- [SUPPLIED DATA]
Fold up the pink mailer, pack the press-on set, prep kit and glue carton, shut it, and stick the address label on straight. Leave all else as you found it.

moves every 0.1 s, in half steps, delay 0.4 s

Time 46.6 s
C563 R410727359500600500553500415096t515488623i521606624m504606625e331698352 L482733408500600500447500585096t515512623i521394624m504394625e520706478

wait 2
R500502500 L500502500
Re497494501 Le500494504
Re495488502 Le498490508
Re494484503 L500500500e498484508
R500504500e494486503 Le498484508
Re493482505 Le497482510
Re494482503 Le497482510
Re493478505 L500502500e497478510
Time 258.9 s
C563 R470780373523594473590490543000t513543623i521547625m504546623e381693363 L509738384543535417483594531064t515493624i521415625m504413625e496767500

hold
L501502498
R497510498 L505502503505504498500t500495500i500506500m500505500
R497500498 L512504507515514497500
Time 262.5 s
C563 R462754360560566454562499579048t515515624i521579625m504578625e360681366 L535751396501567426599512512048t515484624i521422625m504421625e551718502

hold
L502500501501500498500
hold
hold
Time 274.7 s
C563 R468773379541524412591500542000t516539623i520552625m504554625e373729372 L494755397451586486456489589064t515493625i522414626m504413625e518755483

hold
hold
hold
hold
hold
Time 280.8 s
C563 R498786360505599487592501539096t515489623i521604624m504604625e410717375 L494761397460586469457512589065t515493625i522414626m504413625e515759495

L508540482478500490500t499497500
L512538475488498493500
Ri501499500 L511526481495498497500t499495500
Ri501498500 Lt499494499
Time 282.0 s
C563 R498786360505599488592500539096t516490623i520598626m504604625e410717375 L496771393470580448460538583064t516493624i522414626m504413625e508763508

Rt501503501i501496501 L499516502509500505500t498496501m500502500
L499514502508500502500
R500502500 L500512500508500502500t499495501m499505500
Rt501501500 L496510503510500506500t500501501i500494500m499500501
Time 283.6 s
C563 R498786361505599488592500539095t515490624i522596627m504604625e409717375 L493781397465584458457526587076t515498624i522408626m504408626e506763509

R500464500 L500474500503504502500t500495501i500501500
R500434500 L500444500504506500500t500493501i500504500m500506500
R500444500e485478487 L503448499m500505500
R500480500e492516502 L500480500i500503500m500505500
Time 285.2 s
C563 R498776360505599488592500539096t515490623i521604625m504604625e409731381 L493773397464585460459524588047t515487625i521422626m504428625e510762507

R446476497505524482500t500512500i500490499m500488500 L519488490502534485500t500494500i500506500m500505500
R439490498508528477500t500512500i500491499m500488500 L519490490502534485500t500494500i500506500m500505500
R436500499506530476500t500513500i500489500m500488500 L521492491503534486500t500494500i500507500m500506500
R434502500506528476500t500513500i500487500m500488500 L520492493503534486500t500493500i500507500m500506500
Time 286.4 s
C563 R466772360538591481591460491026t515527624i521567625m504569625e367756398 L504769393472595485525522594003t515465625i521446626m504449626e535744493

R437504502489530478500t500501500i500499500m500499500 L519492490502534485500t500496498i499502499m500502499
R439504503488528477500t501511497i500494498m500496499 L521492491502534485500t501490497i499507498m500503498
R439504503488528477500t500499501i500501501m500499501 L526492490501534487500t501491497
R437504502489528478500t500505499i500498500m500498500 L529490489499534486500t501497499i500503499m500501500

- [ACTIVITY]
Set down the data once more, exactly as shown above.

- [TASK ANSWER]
Fold up the pink mailer, pack the press-on set, prep kit and glue carton, shut it, and stick the address label on straight. Leave all else as you found it.

moves every 0.1 s, in half steps, delay 0.4 s

Time 46.6 s
C563 R410727359500600500553500415096t515488623i521606624m504606625e331698352 L482733408500600500447500585096t515512623i521394624m504394625e520706478

wait 2
R500502500 L500502500
Re497494501 Le500494504
Re495488502 Le498490508
Re494484503 L500500500e498484508
R500504500e494486503 Le498484508
Re493482505 Le497482510
Re494482503 Le497482510
Re493478505 L500502500e497478510
Time 258.9 s
C563 R470780373523594473590490543000t513543623i521547625m504546623e381693363 L509738384543535417483594531064t515493624i521415625m504413625e496767500

hold
L501502498
R497510498 L505502503505504498500t500495500i500506500m500505500
R497500498 L512504507515514497500
Time 262.5 s
C563 R462754360560566454562499579048t515515624i521579625m504578625e360681366 L535751396501567426599512512048t515484624i521422625m504421625e551718502

hold
L502500501501500498500
hold
hold
Time 274.7 s
C563 R468773379541524412591500542000t516539623i520552625m504554625e373729372 L494755397451586486456489589064t515493625i522414626m504413625e518755483

hold
hold
hold
hold
hold
Time 280.8 s
C563 R498786360505599487592501539096t515489623i521604624m504604625e410717375 L494761397460586469457512589065t515493625i522414626m504413625e515759495

L508540482478500490500t499497500
L512538475488498493500
Ri501499500 L511526481495498497500t499495500
Ri501498500 Lt499494499
Time 282.0 s
C563 R498786360505599488592500539096t516490623i520598626m504604625e410717375 L496771393470580448460538583064t516493624i522414626m504413625e508763508

Rt501503501i501496501 L499516502509500505500t498496501m500502500
L499514502508500502500
R500502500 L500512500508500502500t499495501m499505500
Rt501501500 L496510503510500506500t500501501i500494500m499500501
Time 283.6 s
C563 R498786361505599488592500539095t515490624i522596627m504604625e409717375 L493781397465584458457526587076t515498624i522408626m504408626e506763509

R500464500 L500474500503504502500t500495501i500501500
R500434500 L500444500504506500500t500493501i500504500m500506500
R500444500e485478487 L503448499m500505500
R500480500e492516502 L500480500i500503500m500505500
Time 285.2 s
C563 R498776360505599488592500539096t515490623i521604625m504604625e409731381 L493773397464585460459524588047t515487625i521422626m504428625e510762507

R446476497505524482500t500512500i500490499m500488500 L519488490502534485500t500494500i500506500m500505500
R439490498508528477500t500512500i500491499m500488500 L519490490502534485500t500494500i500506500m500505500
R436500499506530476500t500513500i500489500m500488500 L521492491503534486500t500494500i500507500m500506500
R434502500506528476500t500513500i500487500m500488500 L520492493503534486500t500493500i500507500m500506500
Time 286.4 s
C563 R466772360538591481591460491026t515527624i521567625m504569625e367756398 L504769393472595485525522594003t515465625i521446626m504449626e535744493

R437504502489530478500t500501500i500499500m500499500 L519492490502534485500t500496498i499502499m500502499
R439504503488528477500t501511497i500494498m500496499 L521492491502534485500t501490497i499507498m500503498
R439504503488528477500t500499501i500501501m500499501 L526492490501534487500t501491497
R437504502489528478500t500505499i500498500m500498500 L529490489499534486500t501497499i500503499m500501500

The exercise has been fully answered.